También me percaté de que lo que nos contaba el señor Nash era la basura oficial… eso de que las enfermedades animales cruzaran la barrera entre especies y todo lo demás. En realidad, si los rumores tenían fundamento, Plum Island era un lugar donde también se estudiaban enfermedades infecciosas humanas, de forma específica y deliberada, como parte de un programa de guerra biológica oficialmente inexistente. Por otra parte, podía ser sólo un rumor o que lo que hacían en Plum Island no fuera ofensivo sino defensivo.
Me pareció que la línea divisoria era muy tenue. Los microbios son microbios; desconocen la diferencia entre vacas, cerdos o personas. No distinguen la investigación defensiva de la ofensiva, no diferencian las vacunas preventivas de una bomba biológica. Maldita sea, ni siquiera distinguen entre el bien y el mal.

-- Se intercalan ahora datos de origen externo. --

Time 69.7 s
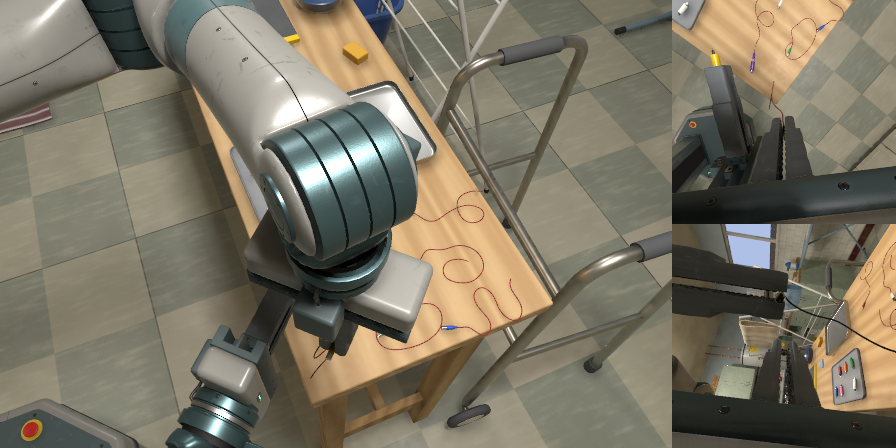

Si seguía escuchando esa basura de Nash, podía empezar a creer que en Plum Island desarrollaban unos interesantes nuevos cultivos de yogur.
El señor Nash miraba fijamente su taza de café como si pensase que el agua podría haber sido infectada ya con la enfermedad de las vacas locas.
– El problema, evidentemente -prosiguió-, estriba en que esos cultivos víricos y bacteriológicos pueden ser… Me refiero a que si alguien llegase a obtener esos microorganismos y poseyera el conocimiento necesario para multiplicarlos a partir de las muestras, podría producirlos en grandes cantidades, y si, de algún modo, entraran en contacto con la población… podría existir un problema potencial de sanidad pública.
– ¿Se refiere a una especie de plaga del fin del mundo con los muertos amontonados en las calles? -pregunté.
– Sí, algo por el estilo.
Silencio.
– Así que -siguió diciendo el señor Nash en un tono grave-, aunque todos anhelamos descubrir la identidad del asesino o asesinos de los señores Gordon, estamos todavía más preocupados por descubrir si éstos cogieron algo de la isla y se lo entregaron a alguna persona o personas no autorizadas.
– ¿Puede alguien determinar si ha desaparecido algo de los laboratorios? -preguntó Beth después de un prolongado silencio.
Ted Nash miró a Beth Penrose de la misma forma en que un catedrático mira a su estudiante predilecto cuando ha formulado una pregunta brillante. En realidad, la pregunta no era tan genial pero todo vale para ligártela, ¿no es cierto, Ted?